In London, where the level and liquidity of foreign investment is higher than in any other European city, foreign buyers accounted for 39% of the £1.95bn office investment market last year, according to Jones Lang Wootton. Prepared to outbid local investors, and often trading among themselves, foreign purchasers had a tangible impact on values and liquidity in the market.
In France last year, foreign purchasers accounted for half of the FFr 3.2bn commercial investment market, according to Bourdais. In the peak year of 1989, they spent over FFr 10bn. UK property companies and US vulture funds were the most prominent buyers in 1995, although German purchasers also made some smaller acquisitions.
Madrid, by comparison, was on the shopping list of UK and US funds throughout last year, with not a single office deal accomplished. Local buyers were simply prepared to pay higher prices and were not put off by the fact that the heralded rental growth failed to materialise.
Spanish shopping centres continue to be much in demand by foreign investors, although, again, deals have been thin on the ground. Dutch fund ING confirmed its interest last month, taking a 10% stake in Spanish retail developers Filo.
To track some of these trends, Jones Lang Wootton has carried out a detailed analysis of around 110 transactions in Europe during 1995, representing £2bn of cross-border investment. The firm looked at transactions of Ecu 5m (£3.4m) and above, where the purchaser was non-domestic.
The UK was the largest destination for foreign money, accounting for 52% of the transactions. France came second by a long way, attracting 13% of the £2bn total. The Netherlands, Germany and Belgium were all level at around 8% to 9%, while other European countries accounted for the remaining 9%.
Perhaps not surprisingly, offices made up only 62% of the cross-border market by value of transactions; the higher profile retail deals were scarce last year as local investors in France and Spain work up to the value of these investments. Retail deals only accounted for 6% of the total.

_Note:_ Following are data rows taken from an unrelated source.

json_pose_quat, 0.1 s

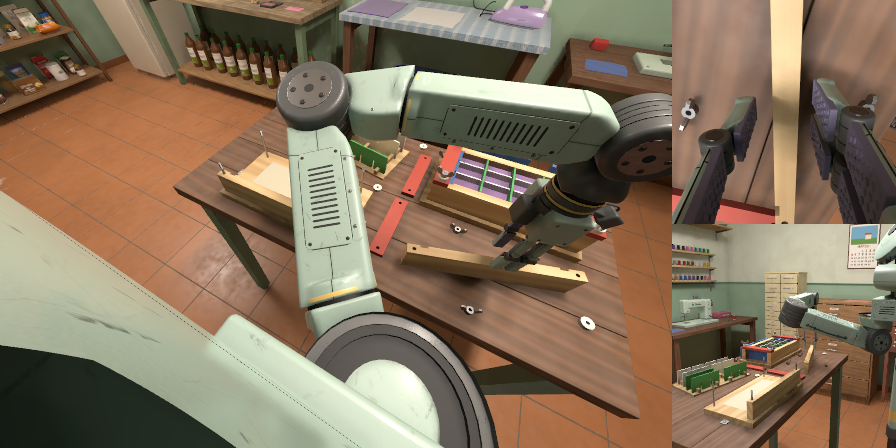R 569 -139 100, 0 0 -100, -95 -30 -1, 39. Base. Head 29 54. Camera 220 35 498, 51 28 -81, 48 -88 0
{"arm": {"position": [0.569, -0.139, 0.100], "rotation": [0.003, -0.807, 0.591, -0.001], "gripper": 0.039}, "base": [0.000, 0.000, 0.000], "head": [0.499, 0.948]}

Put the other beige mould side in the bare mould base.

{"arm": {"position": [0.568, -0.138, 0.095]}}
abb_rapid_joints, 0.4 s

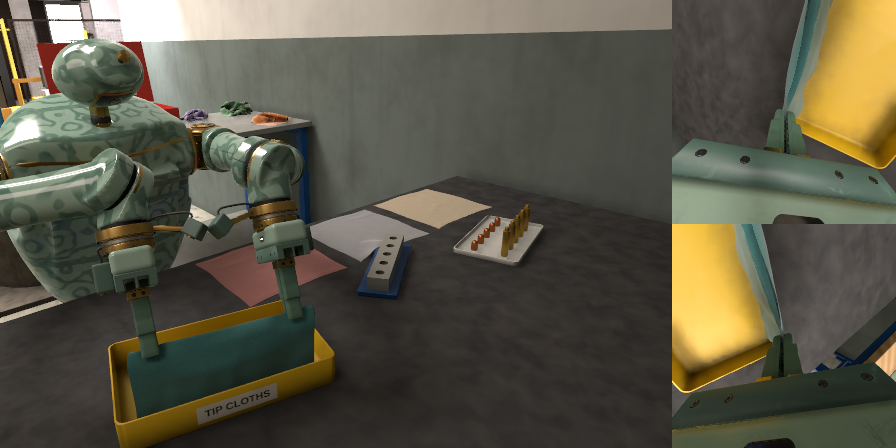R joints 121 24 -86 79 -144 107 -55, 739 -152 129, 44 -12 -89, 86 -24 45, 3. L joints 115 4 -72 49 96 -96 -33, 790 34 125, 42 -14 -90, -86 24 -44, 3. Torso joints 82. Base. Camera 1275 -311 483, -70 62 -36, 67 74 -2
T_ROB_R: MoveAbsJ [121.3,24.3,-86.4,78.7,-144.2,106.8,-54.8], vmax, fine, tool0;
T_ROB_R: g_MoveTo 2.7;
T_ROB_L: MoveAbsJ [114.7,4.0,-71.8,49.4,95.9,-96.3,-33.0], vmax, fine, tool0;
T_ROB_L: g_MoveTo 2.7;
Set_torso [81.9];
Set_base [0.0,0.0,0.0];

The maturity and transparency of the London office market, its status as a world financial centre, the relatively low UK taxes and the security provided by the 25-year lease are all reasons why London has traditionally dominated, says JLW international investment partner David Seddon.
A quick look at the source of funds confirms these reasons: German buyers accounted for 28% of the total, well ahead of the 7% of Middle Eastern buyers who were the second biggest cross border investors, not including the UK.
The cash-rich German open-ended funds dominate flows of money within Europe. Since 1991, five of the funds have amassed office property worth £1.5bn in central London. Now they are turning their attention to retail, bidding on developments as far afield as Amsterdam and Vienna.
At the end of last year, north American buyers emerged as a major force in the French property market, offering a glimmer of hope to the beleaguered banks. Meanwhile US fund managers are keen to lure European investors across the pond.